Curiously enough the New York Times reviews her latest novel Manhattan Beach quoting.... Wuthering Heights:
This is a big novel that moves with agility. It’s blissfully free of rust and sepia tint. It introduces us to a memorable young woman who is, as Cathy longed to be again in “Wuthering Heights,” “half savage and hardy, and free.” (Dwight Garner)
The Yorkshire Post publishes a nice photo of the Hewenden Viaduct:
In this beautiful corner of Brontë country, the spectacular Hewenden Viaduct near Cullingworth has dominated the local landscape for more than 130 years. (Richard Parker)
Vernon Morning Star describes like this the latest album by the indie rock band Windowspeak:
The band is based around the duo of Molly Hamilton and Robert Earl Thomas on vocals/guitar and guitar, respectively. Hamilton’s swooning Brontë delivery recalls early neo-psychedelic band Mazzy Star’s vocalist, Hope Sandoval. (Dean Gordon-Smith)
The Sharon Herald and the power of stories:
And even before there was reading and writing there were stories, as storytellers told about life and death and gods and hope. Biography and fiction, scary and funny, summer beach books and classics, “Jane Eyre” and Sherlock Holmes and Moses and “Teddy,”: stories just seem to go with life. (Rev. Dr. Glenn Hink)
Stampede has a list of the books everyone should read in college:
 2. Jane Eyre by Charlotte Brontë
This is a coming-of-age novel about an orphaned girl’s struggles and how she overcomes them.
3. Wuthering Heights by Emily Brontë
Two childhood lovers, Heathcliff and Catherine Earnshaw, grow up on the Yorkshire Moors, but when Catherine marries another man, Edgar Linton, Heathcliff attempts to take revenge on the entire Linton and Earnshaw families. (Dr. Kayla Walker-Edin)
Jorge Sette lists his favourite narrative settings:
Wuthering Heights
This region of northern England, swept by winds and storms, as depicted by Emily Bronte, is the ultimate expression of a romantic and dramatic landscape: wild, visceral, and passionate. This remarkable setting, of course, matches the personalities of the novel’s unforgettable characters, Cathy and Heathcliff, who roam the region’s bleak moors – alive and dead! The historic county of Yorkshire is, by the way, the largest and one of the greenest in the UK.
El Nuevo Herald (in Spanish) interviews writer Carmen Posadas:
¿Qué autores han influido en tu obra literaria? (Sergio Andricaín)
Dickens es mi gran maestro, le he copiado multitud de trucos. También me han influido Proust, Kafka, Cortázar, Borges, Roald Dahl y tantísimos otros.

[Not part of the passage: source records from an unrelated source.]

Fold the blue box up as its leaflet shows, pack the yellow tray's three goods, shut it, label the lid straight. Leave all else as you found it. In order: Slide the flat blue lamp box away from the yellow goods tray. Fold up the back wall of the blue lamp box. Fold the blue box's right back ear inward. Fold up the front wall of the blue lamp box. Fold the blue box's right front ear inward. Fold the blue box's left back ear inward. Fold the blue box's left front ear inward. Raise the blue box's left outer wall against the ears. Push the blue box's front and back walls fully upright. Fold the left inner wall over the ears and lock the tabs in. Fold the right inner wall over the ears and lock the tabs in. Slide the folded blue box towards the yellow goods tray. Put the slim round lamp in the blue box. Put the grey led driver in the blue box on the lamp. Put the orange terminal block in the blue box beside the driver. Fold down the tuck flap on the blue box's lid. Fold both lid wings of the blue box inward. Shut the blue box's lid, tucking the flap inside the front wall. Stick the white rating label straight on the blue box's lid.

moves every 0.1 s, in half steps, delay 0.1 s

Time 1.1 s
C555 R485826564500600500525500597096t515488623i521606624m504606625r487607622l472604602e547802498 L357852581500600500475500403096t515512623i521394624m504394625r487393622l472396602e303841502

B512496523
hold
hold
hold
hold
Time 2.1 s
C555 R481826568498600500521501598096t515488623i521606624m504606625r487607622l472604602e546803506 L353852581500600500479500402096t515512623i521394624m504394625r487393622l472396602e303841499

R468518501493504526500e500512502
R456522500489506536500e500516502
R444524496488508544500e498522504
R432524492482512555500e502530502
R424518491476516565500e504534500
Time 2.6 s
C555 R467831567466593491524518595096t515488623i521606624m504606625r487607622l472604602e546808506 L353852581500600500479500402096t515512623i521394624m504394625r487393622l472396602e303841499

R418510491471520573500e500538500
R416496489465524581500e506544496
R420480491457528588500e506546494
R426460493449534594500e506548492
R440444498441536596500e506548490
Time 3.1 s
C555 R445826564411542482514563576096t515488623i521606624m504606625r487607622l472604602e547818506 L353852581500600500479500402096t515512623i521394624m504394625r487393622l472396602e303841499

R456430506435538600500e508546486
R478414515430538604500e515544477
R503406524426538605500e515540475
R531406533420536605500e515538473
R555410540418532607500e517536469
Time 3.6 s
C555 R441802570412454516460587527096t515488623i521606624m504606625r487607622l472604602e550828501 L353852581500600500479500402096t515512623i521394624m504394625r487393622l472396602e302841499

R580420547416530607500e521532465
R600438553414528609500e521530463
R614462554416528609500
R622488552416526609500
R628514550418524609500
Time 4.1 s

Sin olvidar a Jane Austen y Emily Brontë, ¡por supuesto! (Translation)
20 Minutos (in Spanish) reviews the film Lady Macbeth:
La Lady Macbeth que es Katherine también bebe de las fuentes de las arrebatadas pasiones prohibidas de Cumbres borrascosas y Lady Chatterley. (Carles Rull) (Translation)
The OUP Blog celebrates the life and works of Elizabeth Gaskell; Keighley News talks about the Beyond Horizon graduation project. Libération (in French) talks about Good Night Stories for Rebel Girls by Elena Favilli and Francesca Cavallo. BookinBeat reviews Can Jane Eyre Be Happy? by John Sutherland.